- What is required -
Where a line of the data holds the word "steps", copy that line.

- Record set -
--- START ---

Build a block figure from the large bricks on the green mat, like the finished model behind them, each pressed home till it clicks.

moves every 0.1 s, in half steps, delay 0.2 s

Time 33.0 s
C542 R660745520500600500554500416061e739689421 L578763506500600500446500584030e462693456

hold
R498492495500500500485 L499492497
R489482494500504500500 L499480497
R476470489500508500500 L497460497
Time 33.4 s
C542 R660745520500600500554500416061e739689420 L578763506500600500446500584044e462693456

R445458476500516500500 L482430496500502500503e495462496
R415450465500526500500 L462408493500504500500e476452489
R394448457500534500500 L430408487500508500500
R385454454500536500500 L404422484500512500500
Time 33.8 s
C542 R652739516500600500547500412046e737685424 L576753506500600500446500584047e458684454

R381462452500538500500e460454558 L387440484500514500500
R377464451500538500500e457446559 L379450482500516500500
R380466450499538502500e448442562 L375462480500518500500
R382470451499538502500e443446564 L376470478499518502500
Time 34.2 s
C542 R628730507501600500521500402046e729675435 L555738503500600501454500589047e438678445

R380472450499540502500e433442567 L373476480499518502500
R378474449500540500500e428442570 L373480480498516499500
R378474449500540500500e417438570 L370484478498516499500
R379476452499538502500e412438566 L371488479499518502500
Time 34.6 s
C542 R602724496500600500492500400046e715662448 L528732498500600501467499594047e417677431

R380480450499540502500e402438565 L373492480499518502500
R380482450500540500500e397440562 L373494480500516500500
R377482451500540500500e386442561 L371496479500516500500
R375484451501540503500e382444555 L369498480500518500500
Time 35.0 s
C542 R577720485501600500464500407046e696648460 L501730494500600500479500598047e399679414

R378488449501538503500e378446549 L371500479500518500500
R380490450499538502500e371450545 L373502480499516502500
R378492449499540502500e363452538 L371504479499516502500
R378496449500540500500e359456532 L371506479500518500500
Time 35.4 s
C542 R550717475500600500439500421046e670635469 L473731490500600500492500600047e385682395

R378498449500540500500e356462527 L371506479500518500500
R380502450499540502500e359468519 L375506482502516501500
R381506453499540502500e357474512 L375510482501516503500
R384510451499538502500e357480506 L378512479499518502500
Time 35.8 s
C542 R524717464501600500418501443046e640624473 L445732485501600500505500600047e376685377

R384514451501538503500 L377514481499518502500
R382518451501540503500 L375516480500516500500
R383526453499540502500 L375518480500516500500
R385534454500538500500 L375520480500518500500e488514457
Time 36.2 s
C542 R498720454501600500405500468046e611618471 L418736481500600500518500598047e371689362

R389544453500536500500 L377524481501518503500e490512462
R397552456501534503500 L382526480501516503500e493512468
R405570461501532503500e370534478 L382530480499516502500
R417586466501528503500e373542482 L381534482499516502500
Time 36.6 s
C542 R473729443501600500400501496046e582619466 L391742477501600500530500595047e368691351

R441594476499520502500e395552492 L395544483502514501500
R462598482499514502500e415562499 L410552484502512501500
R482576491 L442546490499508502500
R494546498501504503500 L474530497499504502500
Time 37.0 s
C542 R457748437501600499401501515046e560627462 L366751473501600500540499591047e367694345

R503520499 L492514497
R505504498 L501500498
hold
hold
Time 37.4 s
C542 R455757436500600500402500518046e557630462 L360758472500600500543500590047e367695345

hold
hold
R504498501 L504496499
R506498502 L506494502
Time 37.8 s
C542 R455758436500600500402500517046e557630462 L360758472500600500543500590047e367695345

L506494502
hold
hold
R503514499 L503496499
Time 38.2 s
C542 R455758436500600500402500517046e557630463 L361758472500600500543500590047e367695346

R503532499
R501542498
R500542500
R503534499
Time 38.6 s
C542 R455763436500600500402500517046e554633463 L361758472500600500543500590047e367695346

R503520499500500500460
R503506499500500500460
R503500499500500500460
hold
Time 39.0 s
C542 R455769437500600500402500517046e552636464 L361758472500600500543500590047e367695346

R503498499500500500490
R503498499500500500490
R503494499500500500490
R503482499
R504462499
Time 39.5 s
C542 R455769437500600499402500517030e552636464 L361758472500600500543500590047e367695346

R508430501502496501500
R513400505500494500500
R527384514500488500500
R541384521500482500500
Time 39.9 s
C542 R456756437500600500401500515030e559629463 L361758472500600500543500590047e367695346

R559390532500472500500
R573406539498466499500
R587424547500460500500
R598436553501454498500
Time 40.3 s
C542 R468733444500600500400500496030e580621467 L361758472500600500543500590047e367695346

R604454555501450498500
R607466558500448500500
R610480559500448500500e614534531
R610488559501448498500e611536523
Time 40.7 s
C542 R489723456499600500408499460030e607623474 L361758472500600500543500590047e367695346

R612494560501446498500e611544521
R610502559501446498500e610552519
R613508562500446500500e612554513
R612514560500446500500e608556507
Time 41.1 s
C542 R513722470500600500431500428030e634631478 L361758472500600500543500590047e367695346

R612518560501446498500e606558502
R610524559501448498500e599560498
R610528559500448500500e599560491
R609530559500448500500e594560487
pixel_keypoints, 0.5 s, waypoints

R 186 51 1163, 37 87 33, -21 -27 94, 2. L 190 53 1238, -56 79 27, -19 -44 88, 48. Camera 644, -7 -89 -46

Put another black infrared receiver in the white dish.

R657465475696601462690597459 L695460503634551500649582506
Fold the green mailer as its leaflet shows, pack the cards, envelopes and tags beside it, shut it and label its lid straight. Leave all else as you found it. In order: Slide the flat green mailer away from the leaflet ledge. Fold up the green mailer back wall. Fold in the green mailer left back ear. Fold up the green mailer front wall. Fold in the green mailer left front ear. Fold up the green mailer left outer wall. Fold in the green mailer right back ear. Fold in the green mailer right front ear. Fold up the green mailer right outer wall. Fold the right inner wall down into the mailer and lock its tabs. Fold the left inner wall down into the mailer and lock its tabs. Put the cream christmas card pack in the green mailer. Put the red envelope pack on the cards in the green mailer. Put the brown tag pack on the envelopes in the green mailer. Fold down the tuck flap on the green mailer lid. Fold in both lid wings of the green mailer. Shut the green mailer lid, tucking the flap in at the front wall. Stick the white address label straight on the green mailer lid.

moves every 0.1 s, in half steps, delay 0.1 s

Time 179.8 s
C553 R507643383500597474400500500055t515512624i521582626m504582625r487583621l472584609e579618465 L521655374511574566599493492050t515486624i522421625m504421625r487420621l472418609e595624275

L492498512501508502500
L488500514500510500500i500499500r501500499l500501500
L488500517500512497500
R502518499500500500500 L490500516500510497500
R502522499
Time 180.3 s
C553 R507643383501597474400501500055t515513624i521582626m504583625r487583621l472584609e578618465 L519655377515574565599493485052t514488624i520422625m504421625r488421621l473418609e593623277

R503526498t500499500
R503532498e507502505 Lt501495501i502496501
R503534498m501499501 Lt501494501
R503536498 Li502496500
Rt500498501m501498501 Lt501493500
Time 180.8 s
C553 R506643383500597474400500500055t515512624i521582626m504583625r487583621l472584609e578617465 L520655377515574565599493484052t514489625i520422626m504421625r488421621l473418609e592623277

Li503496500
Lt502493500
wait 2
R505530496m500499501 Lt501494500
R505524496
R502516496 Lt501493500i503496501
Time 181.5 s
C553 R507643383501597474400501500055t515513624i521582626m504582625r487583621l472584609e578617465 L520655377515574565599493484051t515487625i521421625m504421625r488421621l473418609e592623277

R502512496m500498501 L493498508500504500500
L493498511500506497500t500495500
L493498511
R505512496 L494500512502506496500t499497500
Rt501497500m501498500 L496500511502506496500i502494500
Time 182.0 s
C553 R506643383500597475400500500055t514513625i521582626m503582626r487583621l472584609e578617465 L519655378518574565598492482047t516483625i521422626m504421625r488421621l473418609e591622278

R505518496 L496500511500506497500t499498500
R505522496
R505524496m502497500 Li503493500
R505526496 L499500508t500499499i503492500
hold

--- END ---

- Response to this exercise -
moves every 0.1 s, in half steps, delay 0.2 s
moves every 0.1 s, in half steps, delay 0.1 s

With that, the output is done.